Several marine studies have shown that for a few days, actually twice a month, from November until May, schools of bonefish gather around sunset, then swim together away from shore. Once in deep waters, as if on a crowded dance floor, the bonefish get busy loving on each other. Even as romantic as the moon is to us, so the full and new moon draw throngs of bonefish to the drop-off at the edge of the reef, where water depths exceed 1,000 feet.
It was in April of this year that our own guides here at East End Lodge identified a pre-spawning aggregation of bonefish. We contacted Bonefish & Tarpon Trust and over a four-day period during the full moon phase they found schools of 500 to 3,000 pre-spawning bonefish located in a small deep protected bay.
Starting in mid-afternoon, the school swirls like a tornado in water 30 feet deep. Bonefish are normally found on the sea bottom in shallow waters, but at this stage some of the school rush up and porpoise, gulping air as they break the surface. Bumping against each other in this pre-spawning behavior, they must avoid sharks, barracuda, birds and Cubera snappers stalking them.
Pre-spawning bonefish typically stage for several days, and gather in pre-spawning schools in protected bays before swimming offshore at dusk. After swimming offshore, they descend to approximately 150-200 feet, and stay there for an hour or two before quickly ascending. Now suspended in deep waters, these usually shallow-water swimmers suddenly rush upward. B&TT believes it is during this ascent that bonefish eject their eggs and sperm into the water, where fertilization occurs, and the eggs hatch about a day later. There is something about the pressure of the descent/ascent to depth that is important for the spawning success. At that point the spawn is over and the fish quickly move back into shallower water.

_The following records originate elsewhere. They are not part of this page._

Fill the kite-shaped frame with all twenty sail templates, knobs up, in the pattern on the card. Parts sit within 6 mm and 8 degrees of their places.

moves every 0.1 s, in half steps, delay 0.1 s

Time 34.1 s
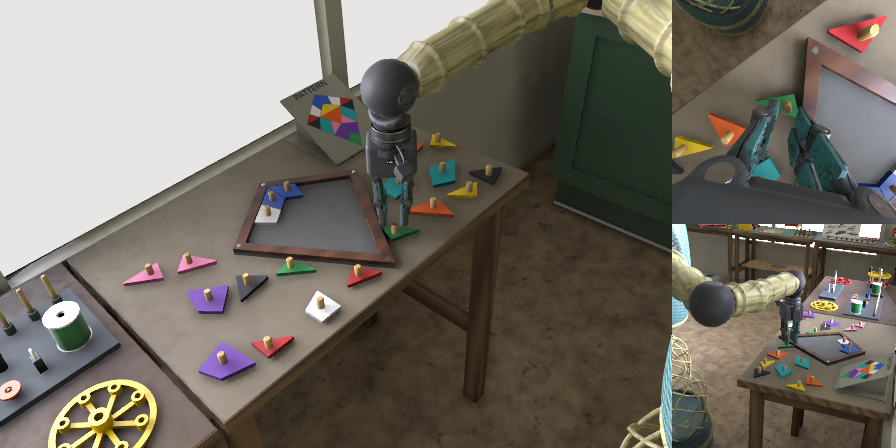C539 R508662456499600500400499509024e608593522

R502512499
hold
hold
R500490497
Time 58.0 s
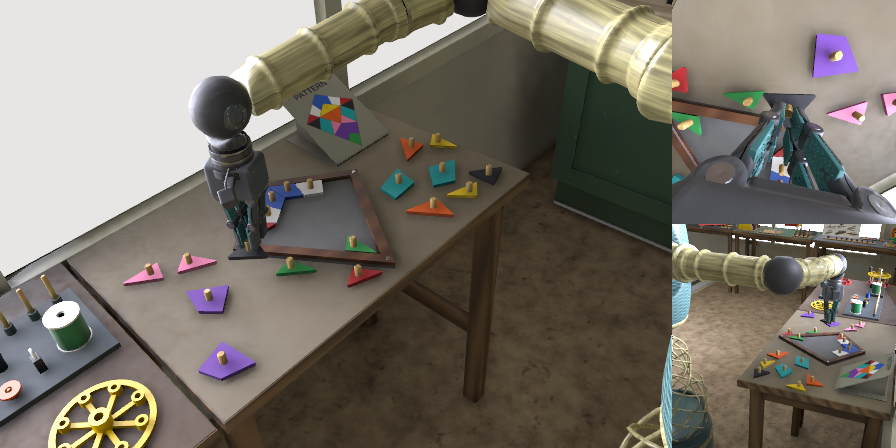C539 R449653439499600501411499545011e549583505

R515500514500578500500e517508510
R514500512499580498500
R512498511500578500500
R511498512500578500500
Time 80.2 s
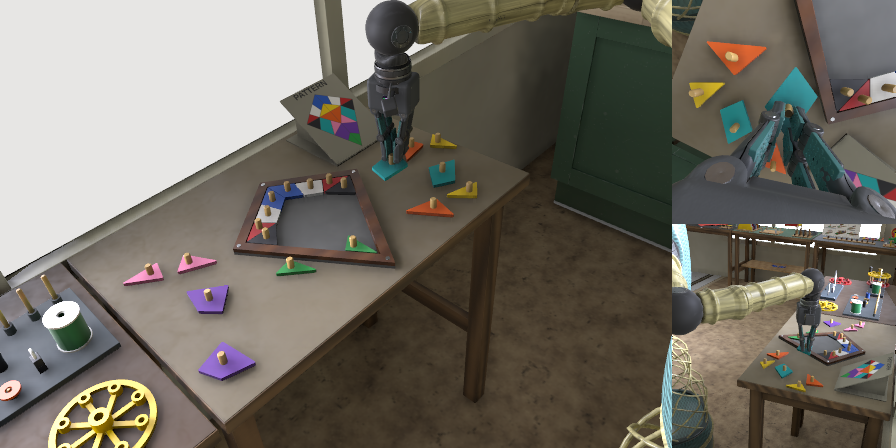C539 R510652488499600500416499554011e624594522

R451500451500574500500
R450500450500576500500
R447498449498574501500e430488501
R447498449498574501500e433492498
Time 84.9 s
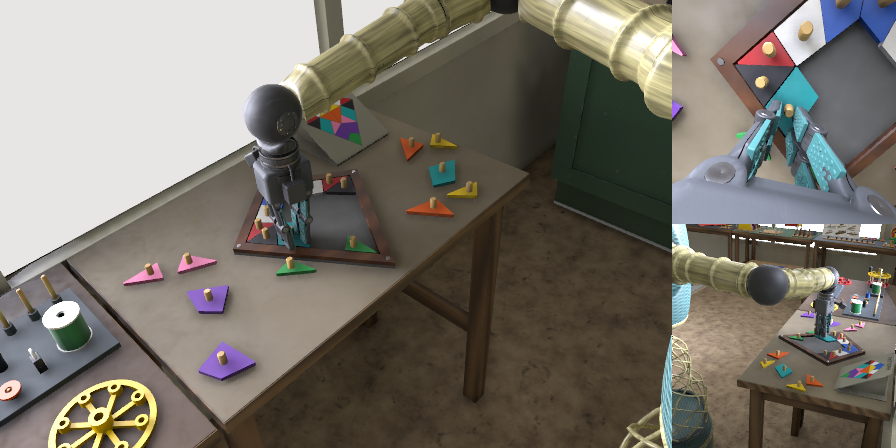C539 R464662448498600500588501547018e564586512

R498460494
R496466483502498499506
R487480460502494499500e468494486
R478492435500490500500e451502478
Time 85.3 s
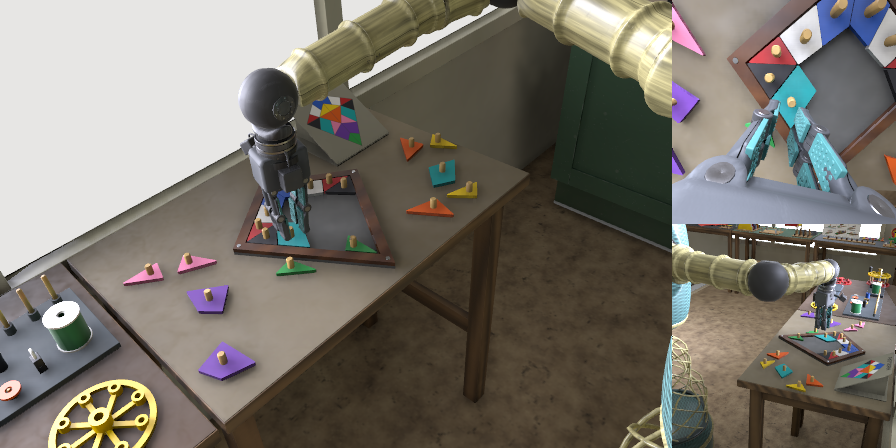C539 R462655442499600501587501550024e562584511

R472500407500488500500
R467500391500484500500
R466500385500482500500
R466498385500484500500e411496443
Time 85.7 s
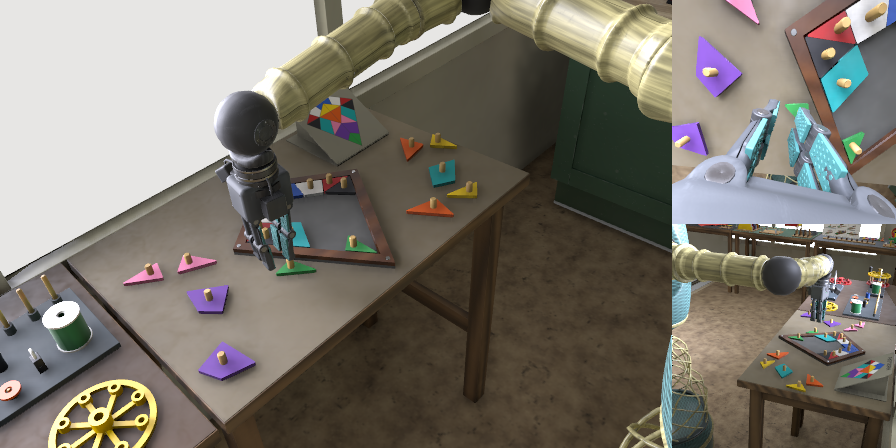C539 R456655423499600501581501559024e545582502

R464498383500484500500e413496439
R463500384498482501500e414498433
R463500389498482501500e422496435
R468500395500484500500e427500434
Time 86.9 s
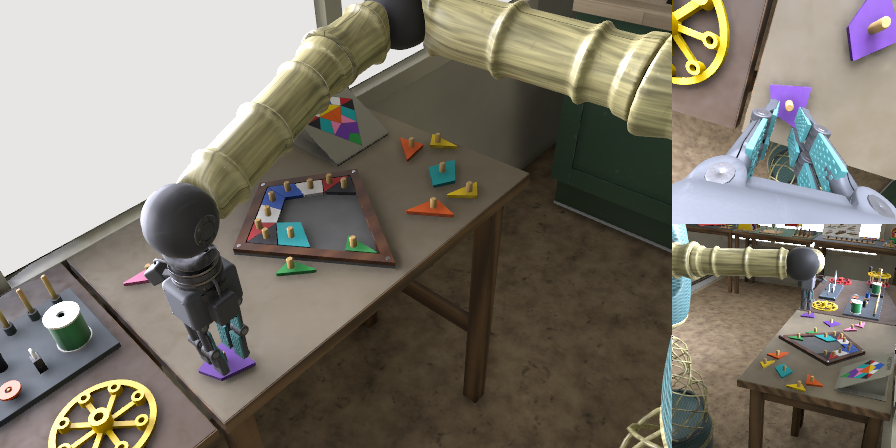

This shows the importance of protecting the shallow bays that bonefish use for pre-spawning AND the nearby offshore deep areas they need to spawn.
It also gives us a little insight on why bonefish are such a rough and tough adversary for us fishermen. Not only do they risk being eaten by a host of predators to leave the flats and spawn offshore, but face a greater challenge as millions of fertilized eggs left behind in the deep sea, must drift to begin a two-month larval stage that will result in a new baby bonefish settlement somewhere nearby to begin the cycle over again.